Luna watches her go, then tucks a stray curl behind her ear and turns to me. The glow from Mama’s porch lights flickers on, and she turns to me.

“She won’t let me spoil her,” she says softly. “But I make sure she has help, a lot of it. We have a housekeeper now. At least Miss Abigail has given up the cleaning. Thank God. But insists that she must cook for me. It’s just me…so….”

Her tone isn’t boastful, it’s matter-of-fact, like this is the bare minimum for someone who deserves the world.

I swallow hard, my voice low. “You take good care of her.”

Luna meets my gaze. “She’s family, Dom. ”

And me? Am I family too, Luna?

There’s a beat of silence. It stretches between us, taut and electric.

“You’re our family, too,” I whisper. “My family.”

She blinks and then smiles—it’s a warm smile, one she saves for when she’s not being the badass who can win the world, this one is for me, for us.

I want to kiss her. I want to hold her. I want to….

The music changes to the crackling guitar intro of Let’s Stay Together by Al Green.

It’s like the universe is telling us something because this is our song .

We used to dance to it when we were kids playing grown-up, barefoot on creaky floors, pretending time wasn’t a thing that could steal moments like this from us.

Luna stiffens slightly, like the memory has touched her, too.

It would be so easy to pretend we don’t both remember.

But she’s not a coward. And now, neither am I.
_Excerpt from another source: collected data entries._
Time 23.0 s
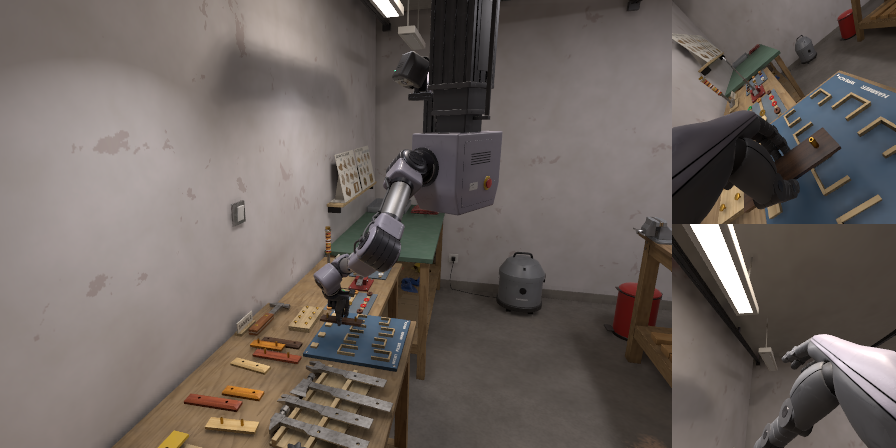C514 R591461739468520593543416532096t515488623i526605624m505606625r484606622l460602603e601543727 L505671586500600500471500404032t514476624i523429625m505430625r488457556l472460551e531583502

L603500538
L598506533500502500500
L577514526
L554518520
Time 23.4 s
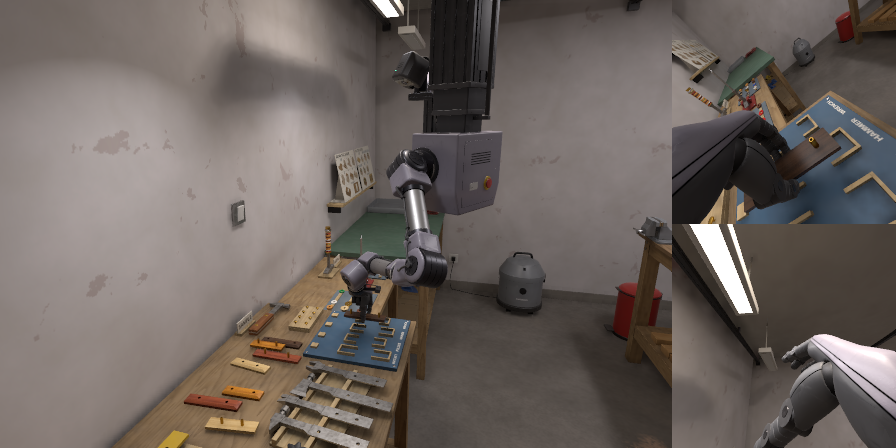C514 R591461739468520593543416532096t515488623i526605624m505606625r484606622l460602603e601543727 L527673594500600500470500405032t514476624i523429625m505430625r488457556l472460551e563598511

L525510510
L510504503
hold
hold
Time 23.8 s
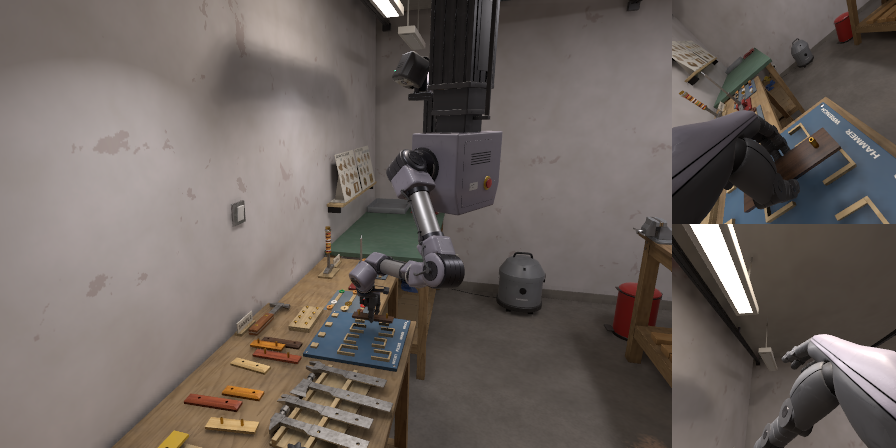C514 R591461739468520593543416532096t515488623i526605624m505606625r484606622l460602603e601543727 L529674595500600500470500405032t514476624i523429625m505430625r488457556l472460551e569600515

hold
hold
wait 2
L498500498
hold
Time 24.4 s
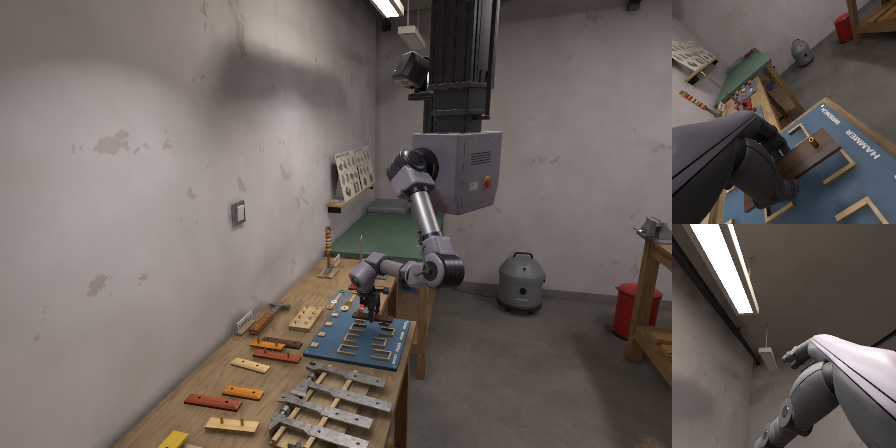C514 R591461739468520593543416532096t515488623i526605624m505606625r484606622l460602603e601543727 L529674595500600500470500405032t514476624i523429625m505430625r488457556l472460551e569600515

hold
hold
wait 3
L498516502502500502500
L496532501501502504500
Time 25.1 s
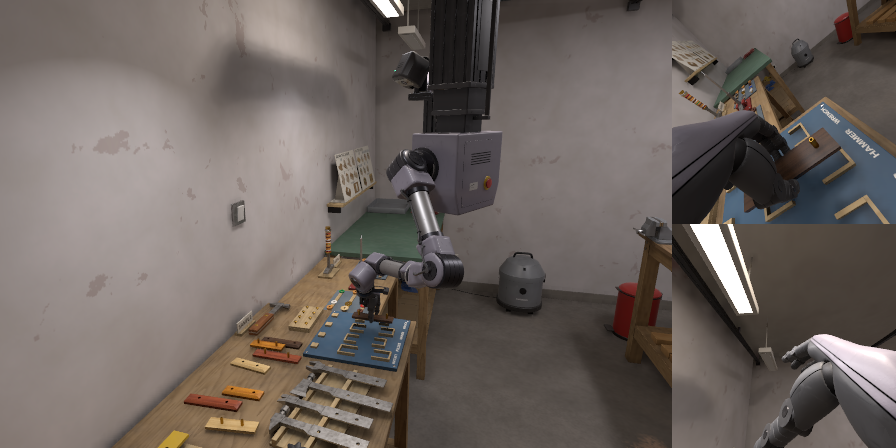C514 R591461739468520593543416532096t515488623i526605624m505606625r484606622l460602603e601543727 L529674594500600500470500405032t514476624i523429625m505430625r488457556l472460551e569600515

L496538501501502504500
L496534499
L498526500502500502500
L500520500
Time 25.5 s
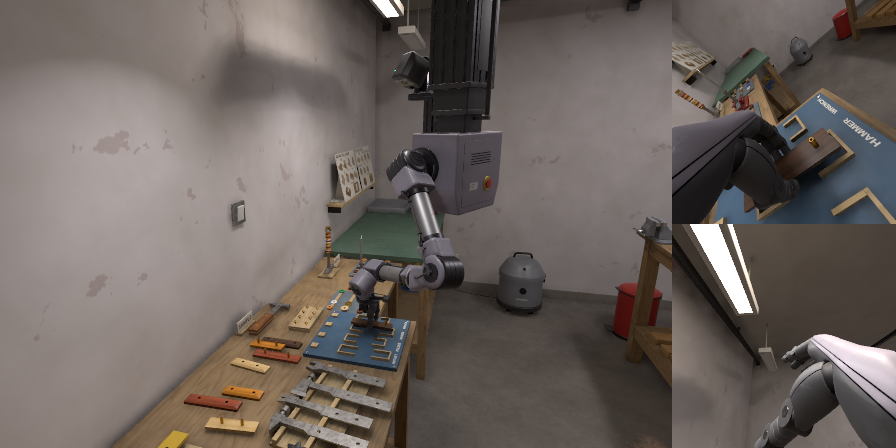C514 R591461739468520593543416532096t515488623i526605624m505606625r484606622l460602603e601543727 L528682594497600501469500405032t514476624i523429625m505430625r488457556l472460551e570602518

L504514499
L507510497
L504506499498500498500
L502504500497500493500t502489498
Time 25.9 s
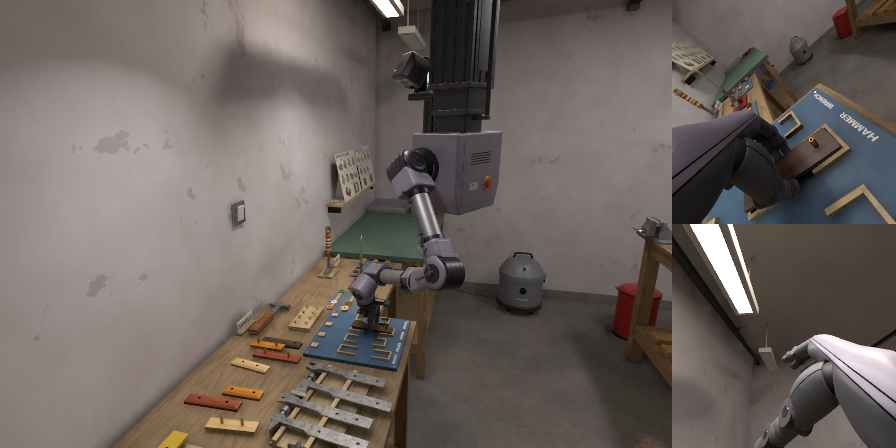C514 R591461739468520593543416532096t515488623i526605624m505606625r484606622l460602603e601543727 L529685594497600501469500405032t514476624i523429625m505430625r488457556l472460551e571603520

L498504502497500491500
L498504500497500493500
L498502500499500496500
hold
So, she doesn’t move away.

Tilts her chin in a challenge.

And, I do the only thing I can. The only thing I must.

I stand up and hold out my hand.

She hesitates. Breathes in.

And then she places her palm in mine.

We don’t say anything as I pull her gently into me, my other hand resting just above her waist. Her fingers slide up to my shoulder, and we start to move, slow and small, just swaying in the dim light of the kitchen .

Her cheek brushes my chest, and for a second, everything feels like it used to. Before distance. Before mistakes. Before heartbreak and time made everything complicated.

“You still remember how to lead,” she murmurs.

“You still remember how to let me,” I reply, my voice barely above a whisper.

She doesn’t answer. She also doesn’t let go.

I rest my chin gently against her temple and close my eyes. Just for a second. Just long enough to believe this is my reality.